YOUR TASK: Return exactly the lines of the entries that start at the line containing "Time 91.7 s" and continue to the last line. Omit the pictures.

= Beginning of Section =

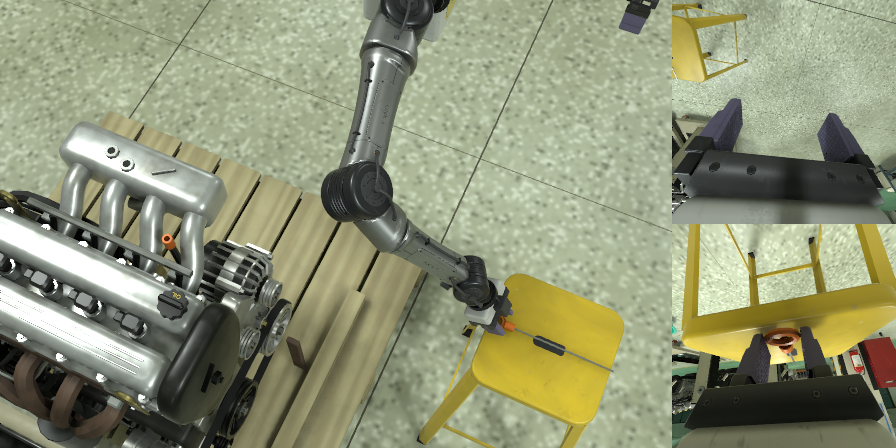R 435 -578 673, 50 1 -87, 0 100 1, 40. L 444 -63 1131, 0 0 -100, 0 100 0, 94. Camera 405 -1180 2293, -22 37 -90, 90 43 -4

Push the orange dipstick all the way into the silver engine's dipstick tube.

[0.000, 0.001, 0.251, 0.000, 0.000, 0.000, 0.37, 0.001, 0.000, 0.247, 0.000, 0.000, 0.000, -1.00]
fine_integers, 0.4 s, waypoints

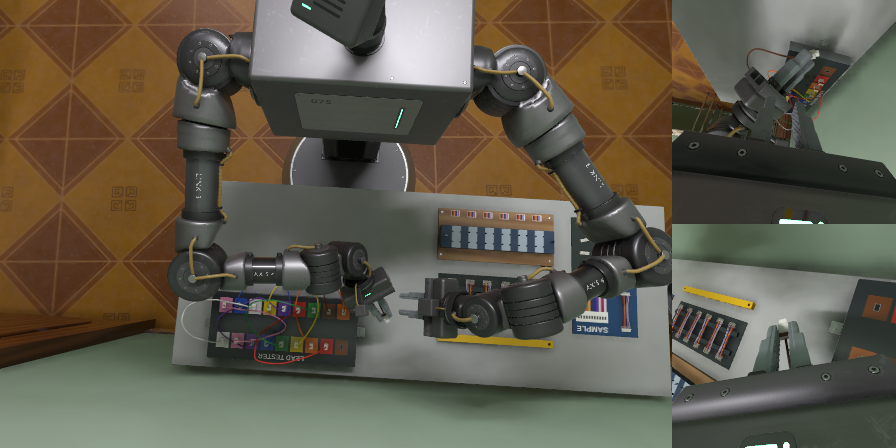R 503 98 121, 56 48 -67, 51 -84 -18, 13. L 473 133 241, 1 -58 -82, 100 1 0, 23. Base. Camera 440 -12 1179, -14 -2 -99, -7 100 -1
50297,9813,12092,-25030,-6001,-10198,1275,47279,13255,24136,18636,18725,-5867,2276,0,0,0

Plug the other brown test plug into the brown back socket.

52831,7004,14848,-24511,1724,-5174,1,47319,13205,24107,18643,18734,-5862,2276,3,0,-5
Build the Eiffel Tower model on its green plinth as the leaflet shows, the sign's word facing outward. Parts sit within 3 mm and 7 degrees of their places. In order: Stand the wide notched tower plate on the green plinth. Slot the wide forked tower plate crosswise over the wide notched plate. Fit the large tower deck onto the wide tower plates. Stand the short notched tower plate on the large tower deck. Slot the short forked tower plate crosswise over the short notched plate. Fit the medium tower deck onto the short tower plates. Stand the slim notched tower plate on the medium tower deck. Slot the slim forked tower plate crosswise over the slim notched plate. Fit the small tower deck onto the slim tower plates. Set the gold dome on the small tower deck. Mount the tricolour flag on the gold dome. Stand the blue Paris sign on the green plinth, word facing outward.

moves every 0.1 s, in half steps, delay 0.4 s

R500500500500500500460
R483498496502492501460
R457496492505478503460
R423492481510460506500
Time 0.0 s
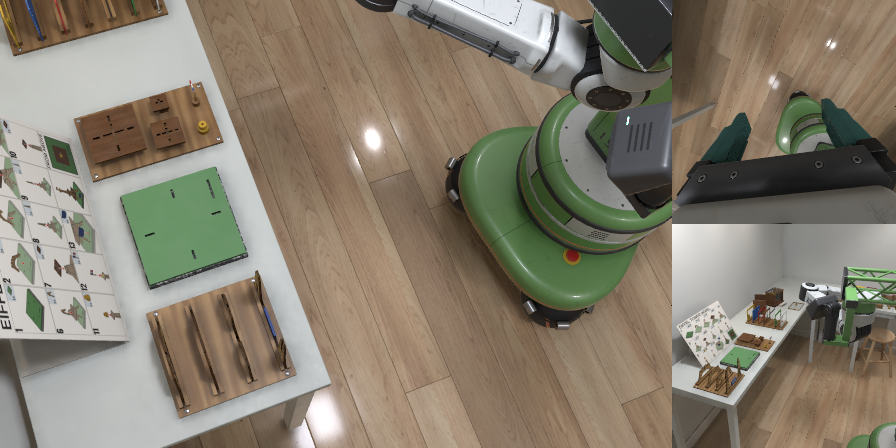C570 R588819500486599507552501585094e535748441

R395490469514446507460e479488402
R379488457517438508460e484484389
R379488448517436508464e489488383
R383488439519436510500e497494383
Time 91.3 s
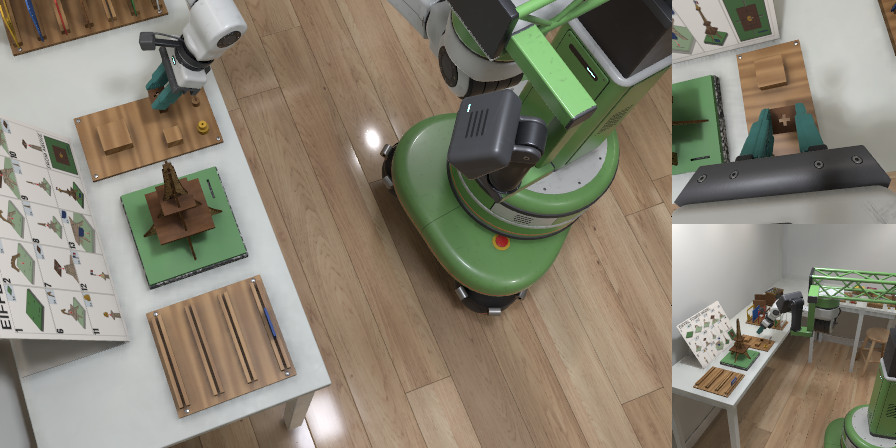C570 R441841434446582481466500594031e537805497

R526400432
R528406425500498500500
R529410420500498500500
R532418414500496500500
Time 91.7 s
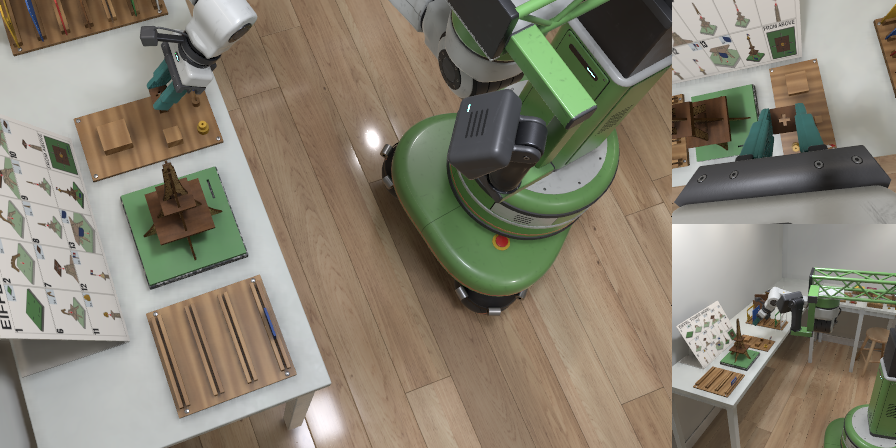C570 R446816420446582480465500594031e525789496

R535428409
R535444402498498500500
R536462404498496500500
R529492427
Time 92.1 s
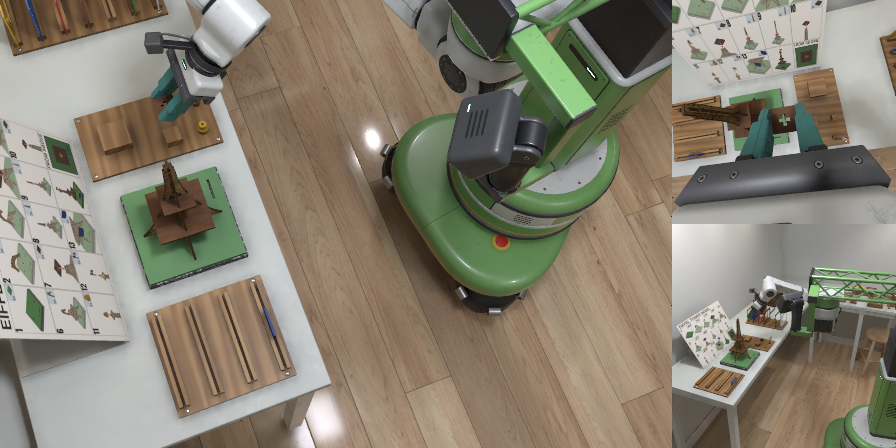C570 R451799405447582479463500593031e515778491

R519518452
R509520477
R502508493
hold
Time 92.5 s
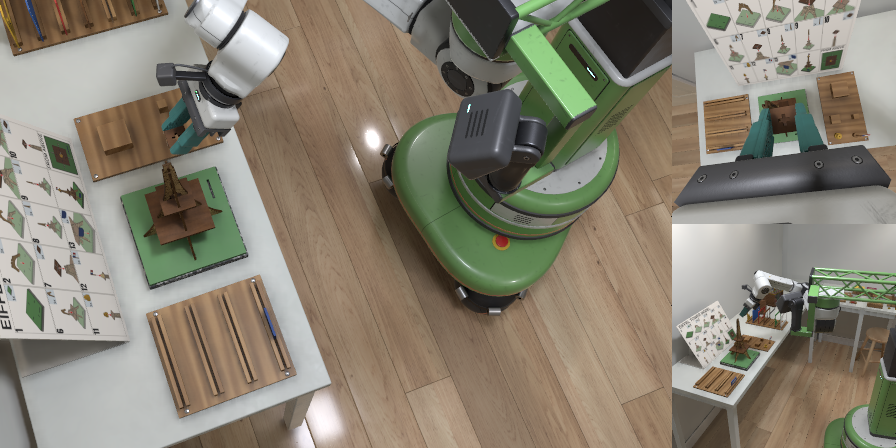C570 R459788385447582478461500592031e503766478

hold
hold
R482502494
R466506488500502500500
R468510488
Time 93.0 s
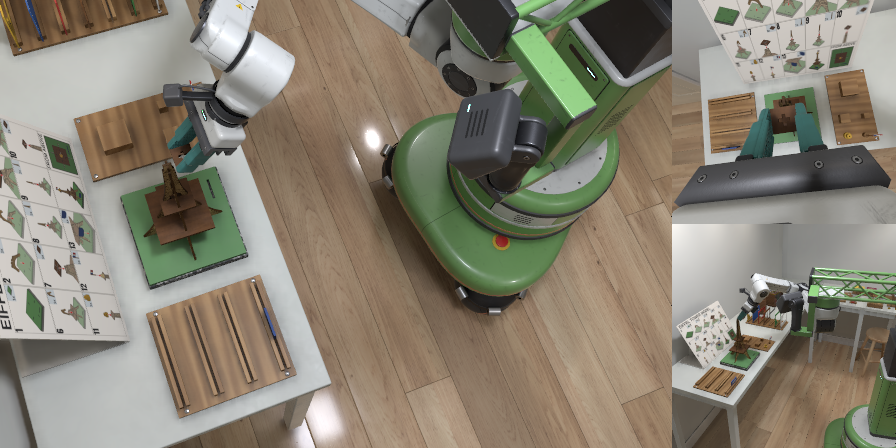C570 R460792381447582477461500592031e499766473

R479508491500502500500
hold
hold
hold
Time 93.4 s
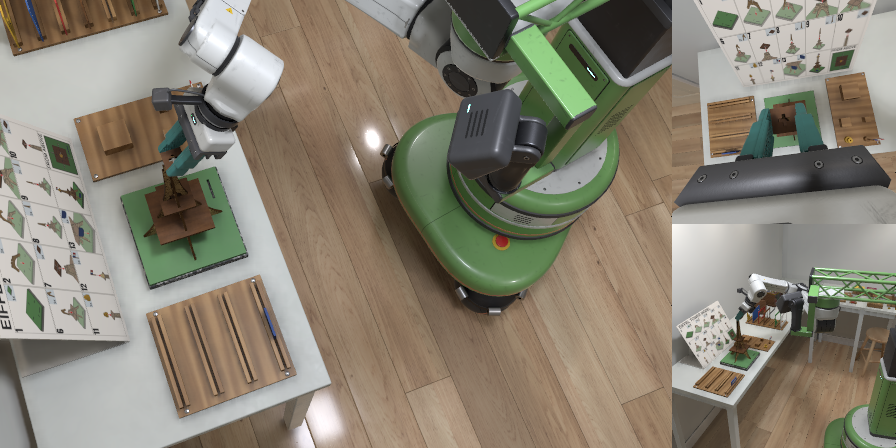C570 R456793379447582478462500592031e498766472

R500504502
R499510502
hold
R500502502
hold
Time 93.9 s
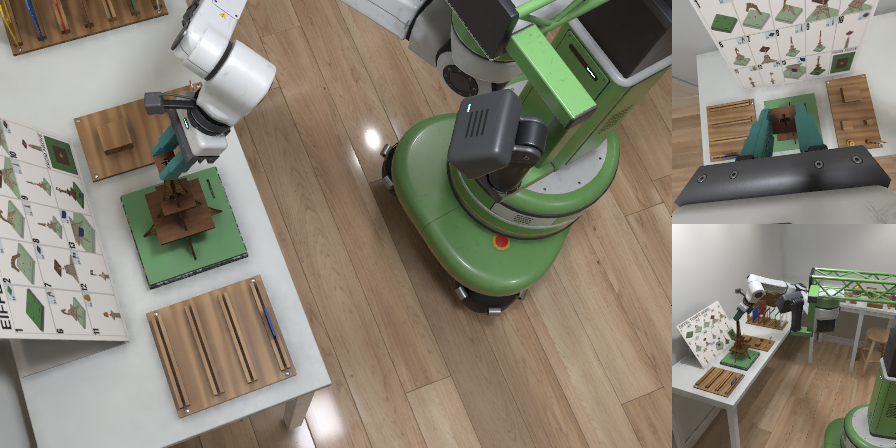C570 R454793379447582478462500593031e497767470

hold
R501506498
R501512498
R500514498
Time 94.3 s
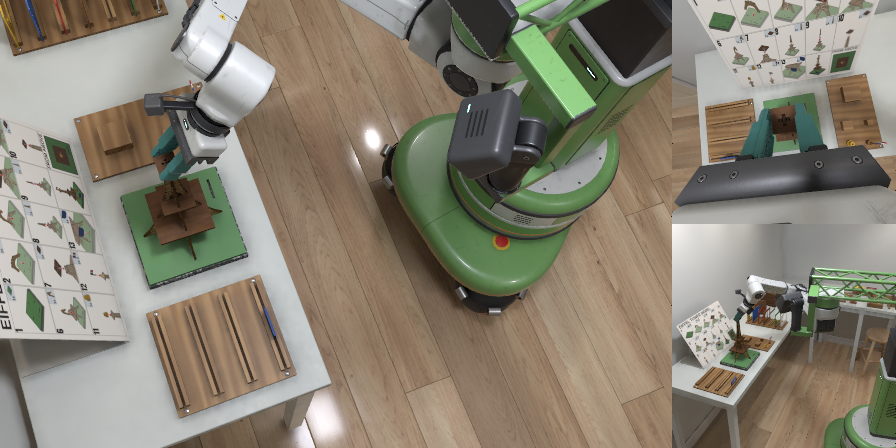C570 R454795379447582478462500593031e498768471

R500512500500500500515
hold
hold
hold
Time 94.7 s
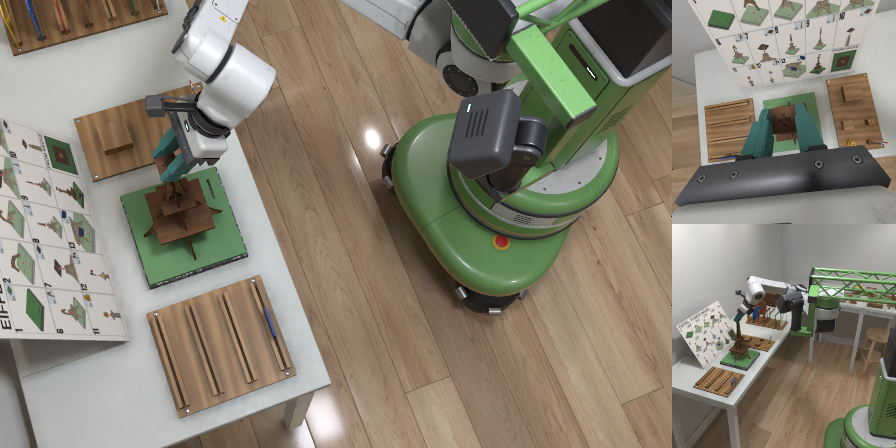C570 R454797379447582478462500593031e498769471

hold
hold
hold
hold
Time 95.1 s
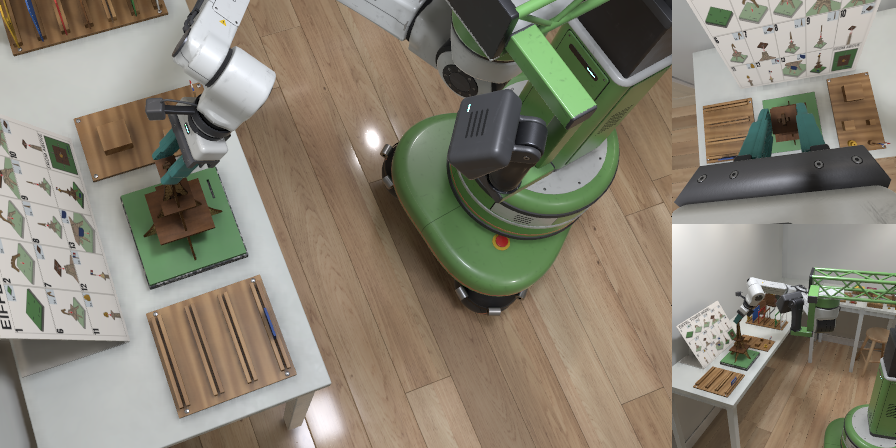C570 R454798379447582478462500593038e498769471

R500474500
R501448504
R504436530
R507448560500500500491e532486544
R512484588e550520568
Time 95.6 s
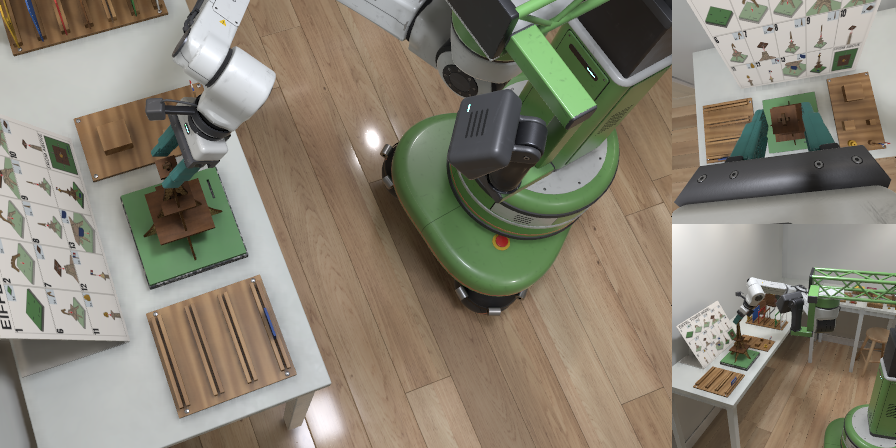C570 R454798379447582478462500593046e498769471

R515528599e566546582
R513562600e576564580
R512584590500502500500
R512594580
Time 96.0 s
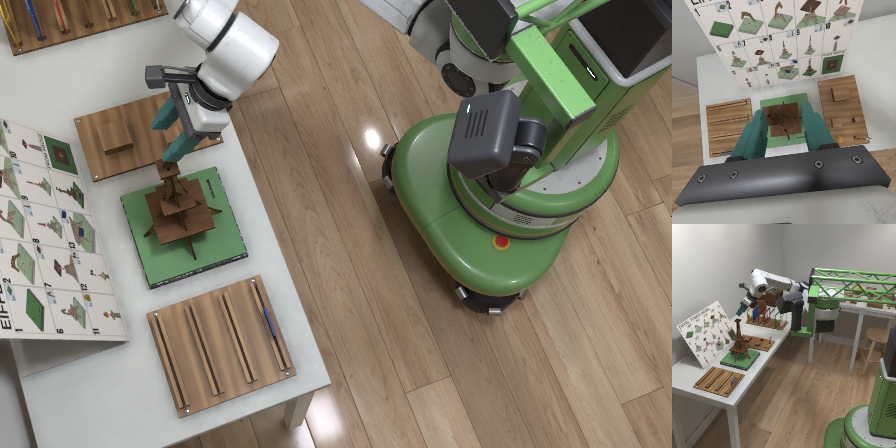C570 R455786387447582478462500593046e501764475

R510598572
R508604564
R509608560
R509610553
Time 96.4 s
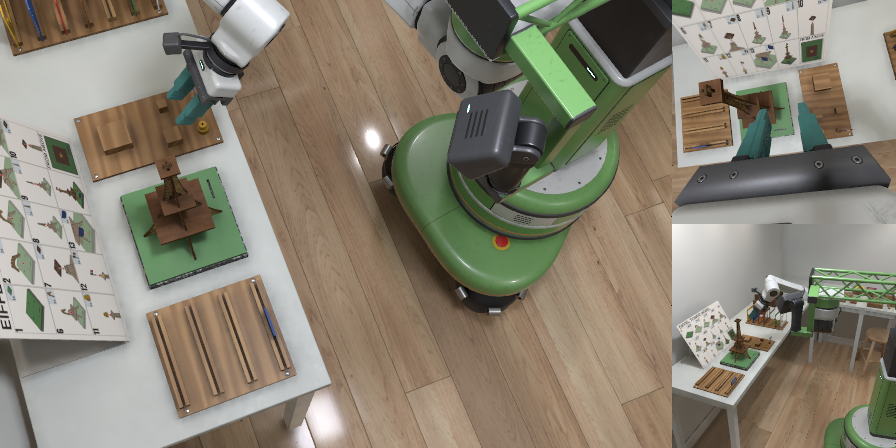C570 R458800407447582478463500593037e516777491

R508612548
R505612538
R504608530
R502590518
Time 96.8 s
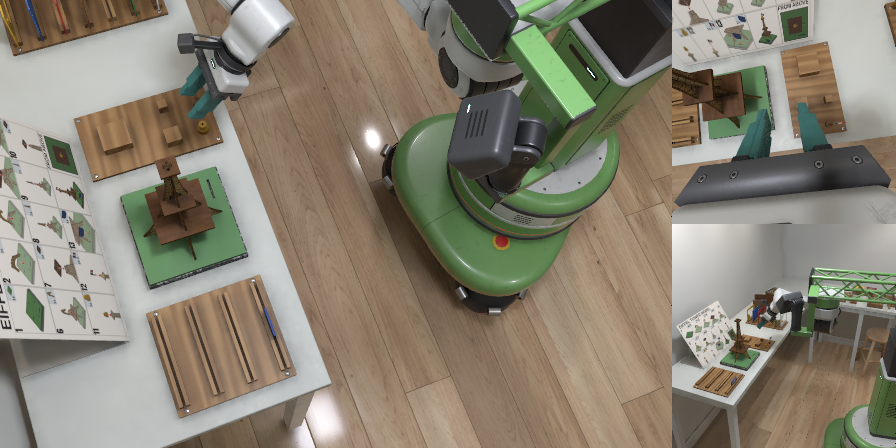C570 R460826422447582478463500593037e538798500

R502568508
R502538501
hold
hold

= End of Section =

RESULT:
Time 91.7 s
C570 R446816420446582480465500594031e525789496

R535428409
R535444402498498500500
R536462404498496500500
R529492427
Time 92.1 s
C570 R451799405447582479463500593031e515778491

R519518452
R509520477
R502508493
hold
Time 92.5 s
C570 R459788385447582478461500592031e503766478

hold
hold
R482502494
R466506488500502500500
R468510488
Time 93.0 s
C570 R460792381447582477461500592031e499766473

R479508491500502500500
hold
hold
hold
Time 93.4 s
C570 R456793379447582478462500592031e498766472

R500504502
R499510502
hold
R500502502
hold
Time 93.9 s
C570 R454793379447582478462500593031e497767470

hold
R501506498
R501512498
R500514498
Time 94.3 s
C570 R454795379447582478462500593031e498768471

R500512500500500500515
hold
hold
hold
Time 94.7 s
C570 R454797379447582478462500593031e498769471

hold
hold
hold
hold
Time 95.1 s
C570 R454798379447582478462500593038e498769471

R500474500
R501448504
R504436530
R507448560500500500491e532486544
R512484588e550520568
Time 95.6 s
C570 R454798379447582478462500593046e498769471

R515528599e566546582
R513562600e576564580
R512584590500502500500
R512594580
Time 96.0 s
C570 R455786387447582478462500593046e501764475

R510598572
R508604564
R509608560
R509610553
Time 96.4 s
C570 R458800407447582478463500593037e516777491

R508612548
R505612538
R504608530
R502590518
Time 96.8 s
C570 R460826422447582478463500593037e538798500

R502568508
R502538501
hold
hold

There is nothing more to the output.